Research Bits: March 14

Shift register-in-memory architecture; stacking LEDs; electrochemical transistor for bioelectronics.


Shift register-in-memory architecture

Researchers at the Singapore University of Technology and Design propose a new reconfigurable shift register-in-memory architecture for devices that can work both as a reconfigurable memory component and as a programmable shift register.

The device is based on phase-change alloys, which can switch reversibly between the glassy amorphous state and the ordered crystal state. It uses four material states: the amorphous state, fully crystalline state, partially crystallized state, and primed state, which represent different shift register/ memory modes.

“When operating as a memory, the device can be switched from the disordered glass state to crystalline state with 1.9 ns pulses, which is about one-third shorter than those of existing devices with germanium antimony telluride layers doped with nitrogen; and exhibit a resetting energy of 2 pJ. When operating as a shift register, the device can be switched between the serial-in–serial-out mode to serial-in–parallel-out mode, with a single cell, and exhibit many resistance levels, which has not been shown before,” said Desmond Loke, an assistant professor at SUTD.

The researchers say the shift register-in-memory architecture could be used to design a wide range of high-performance electronic systems and be applied to a variety of operation schemes and computations.

Stacking LEDs

Sharper, defect-free displays could be possible by stacking the red, green, and blue light-emitting diodes vertically instead of laying them side by side, according to research from MIT, Georgia Tech Europe, Sejong University, and other universities. Each stacked pixel measures about 4 microns wide, and the microLEDs can be packed to a density of 5,000 pixels per inch, which the researchers claim is the smallest pixel and highest density reported.
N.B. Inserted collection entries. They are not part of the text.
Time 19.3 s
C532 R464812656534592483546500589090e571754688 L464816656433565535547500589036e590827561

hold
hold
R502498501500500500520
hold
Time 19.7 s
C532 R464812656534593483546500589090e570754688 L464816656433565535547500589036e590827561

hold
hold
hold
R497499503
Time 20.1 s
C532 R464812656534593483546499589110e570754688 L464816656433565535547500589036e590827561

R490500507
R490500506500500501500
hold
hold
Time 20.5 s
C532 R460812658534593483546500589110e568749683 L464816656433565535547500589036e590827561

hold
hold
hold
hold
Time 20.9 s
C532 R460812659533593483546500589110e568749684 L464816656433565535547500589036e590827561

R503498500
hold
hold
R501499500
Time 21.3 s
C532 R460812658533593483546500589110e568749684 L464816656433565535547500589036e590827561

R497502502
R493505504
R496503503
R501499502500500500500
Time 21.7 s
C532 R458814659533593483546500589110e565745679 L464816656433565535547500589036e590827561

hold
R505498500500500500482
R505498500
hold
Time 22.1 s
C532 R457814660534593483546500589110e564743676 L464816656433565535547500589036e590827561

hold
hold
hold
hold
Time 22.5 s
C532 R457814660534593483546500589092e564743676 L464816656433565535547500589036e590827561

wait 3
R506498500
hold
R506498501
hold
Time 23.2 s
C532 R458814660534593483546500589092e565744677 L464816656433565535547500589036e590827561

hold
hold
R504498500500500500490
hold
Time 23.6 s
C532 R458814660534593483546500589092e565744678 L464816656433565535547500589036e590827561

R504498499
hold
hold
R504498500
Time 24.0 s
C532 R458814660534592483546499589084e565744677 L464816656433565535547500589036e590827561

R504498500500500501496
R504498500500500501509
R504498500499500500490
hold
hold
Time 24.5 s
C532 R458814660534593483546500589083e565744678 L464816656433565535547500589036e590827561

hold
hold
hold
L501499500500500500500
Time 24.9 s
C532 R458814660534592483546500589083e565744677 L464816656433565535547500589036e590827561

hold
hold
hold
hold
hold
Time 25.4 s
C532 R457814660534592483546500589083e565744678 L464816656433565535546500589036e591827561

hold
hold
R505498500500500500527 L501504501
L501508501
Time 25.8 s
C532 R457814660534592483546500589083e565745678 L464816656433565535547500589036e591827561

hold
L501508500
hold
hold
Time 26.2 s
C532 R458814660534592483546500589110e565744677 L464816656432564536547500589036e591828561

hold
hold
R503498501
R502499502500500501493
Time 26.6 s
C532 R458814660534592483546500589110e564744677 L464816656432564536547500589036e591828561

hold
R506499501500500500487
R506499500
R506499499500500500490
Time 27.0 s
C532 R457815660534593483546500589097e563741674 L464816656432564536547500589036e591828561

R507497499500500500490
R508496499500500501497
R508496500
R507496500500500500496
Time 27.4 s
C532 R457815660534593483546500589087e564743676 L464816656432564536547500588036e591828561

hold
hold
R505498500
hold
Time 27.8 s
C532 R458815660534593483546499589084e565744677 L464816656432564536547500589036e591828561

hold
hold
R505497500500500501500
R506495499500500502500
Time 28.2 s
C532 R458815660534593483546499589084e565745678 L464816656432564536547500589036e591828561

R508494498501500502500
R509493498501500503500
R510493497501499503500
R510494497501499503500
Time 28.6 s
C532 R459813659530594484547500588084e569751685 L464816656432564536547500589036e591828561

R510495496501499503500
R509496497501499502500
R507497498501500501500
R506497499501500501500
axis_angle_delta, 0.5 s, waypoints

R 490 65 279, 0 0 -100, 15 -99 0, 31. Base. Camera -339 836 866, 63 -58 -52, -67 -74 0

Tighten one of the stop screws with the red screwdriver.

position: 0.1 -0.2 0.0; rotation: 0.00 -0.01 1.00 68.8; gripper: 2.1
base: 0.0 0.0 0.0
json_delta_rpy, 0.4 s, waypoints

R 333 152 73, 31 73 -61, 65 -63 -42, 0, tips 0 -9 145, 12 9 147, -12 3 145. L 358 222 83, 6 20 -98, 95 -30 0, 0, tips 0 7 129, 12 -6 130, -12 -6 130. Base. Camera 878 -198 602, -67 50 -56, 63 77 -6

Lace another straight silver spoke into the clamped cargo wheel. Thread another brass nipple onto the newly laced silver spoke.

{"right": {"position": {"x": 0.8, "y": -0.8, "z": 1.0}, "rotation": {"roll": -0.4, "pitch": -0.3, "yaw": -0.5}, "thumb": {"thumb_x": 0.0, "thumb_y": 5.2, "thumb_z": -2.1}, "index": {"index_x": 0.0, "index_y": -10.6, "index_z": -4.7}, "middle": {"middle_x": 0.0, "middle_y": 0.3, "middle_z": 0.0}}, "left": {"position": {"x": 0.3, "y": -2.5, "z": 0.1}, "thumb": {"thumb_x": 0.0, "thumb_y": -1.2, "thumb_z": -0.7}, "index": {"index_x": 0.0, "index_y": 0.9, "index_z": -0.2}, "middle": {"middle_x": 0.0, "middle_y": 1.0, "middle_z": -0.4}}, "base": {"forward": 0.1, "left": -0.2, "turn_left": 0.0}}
By altering the voltage applied to each of the pixel’s red, green, and blue membranes, they could produce various colors in a single pixel. “If you have a higher current to red, and weaker to blue, the pixel would appear pink, and so on,” said Jiho Shin, a postdoc at MIT. “We’re able to create all the mixed colors, and our display can cover close to the commercial color space that’s available.”

The team utilized a previously developed method to grow and peel away perfect, two-dimensional, single-crystalline material from wafers of silicon and other surfaces — an approach they call 2D material-based layer transfer, or 2DLT. This approach was used to grow ultrathin membranes of red, green, and blue LEDs. They then peeled the entire LED membranes away from their base wafers and stacked them together to make a layer cake of red, green, and blue membranes. They could then carve the cake into patterns of tiny, vertical pixels, each as small as 4 microns wide.

“In conventional displays, each R, G, and B pixel is arranged laterally, which limits how small you can create each pixel,” Shin said. “Because we are stacking all three pixels vertically, in theory we could reduce the pixel area by a third.”

As a demonstration, the team fabricated a vertical LED pixel, and showed that by altering the voltage applied to each of the pixel’s red, green, and blue membranes, they could produce various colors in a single pixel.

The team plans to improve the operation of the vertical pixels. So far, they have shown they can stimulate an individual structure to produce the full spectrum of colors. They will work toward making an array of many vertical micro-LED pixels.

“You need a system to control 25 million LEDs separately,” Shin said. “Here, we’ve only partially demonstrated that. The active matrix operation is something we’ll need to further develop.”

Electrochemical transistor for bioelectronics

A new type of transistor suited for use in bioelectronics has been developed by researchers at Northwestern University.

The electrochemical transistor is based on an electronic polymer and a vertical architecture. It conducts both electricity and ions and is stable in air. It is also compatible with blood and water and can amplify important signals, making it especially useful for biomedical sensing.

“This exciting new type of transistor allows us to speak the language of both biological systems, which often communicate via ionic signaling, and electronic systems, which communicate with electrons,” Jonathan Rivnay, professor of biomedical engineering at Northwestern. “The ability of the transistors to work very efficiently as ‘mixed conductors’ makes them attractive for bioelectronic diagnostics and therapies.”

The team said it could enable onsite signal processing in wearable devices, right at the biology-device interface. Potential applications include measuring heartbeat and levels of sodium and potassium in blood as well as eye motion for studying sleep disorders.

“All modern electronics use transistors, which rapidly turn current on and off,” said Tobin J. Marks, professor of catalytic chemistry, materials science, and chemical and biological engineering at Northwestern. “Here we use chemistry to enhance the switching. Our electrochemical transistor takes performance to a totally new level. You have all the properties of a conventional transistor but far higher transconductance (a measure of the amplification it can deliver), ultra-stable cycling of the switching properties, a small footprint that can enable high density integration, and easy, low-cost fabrication.”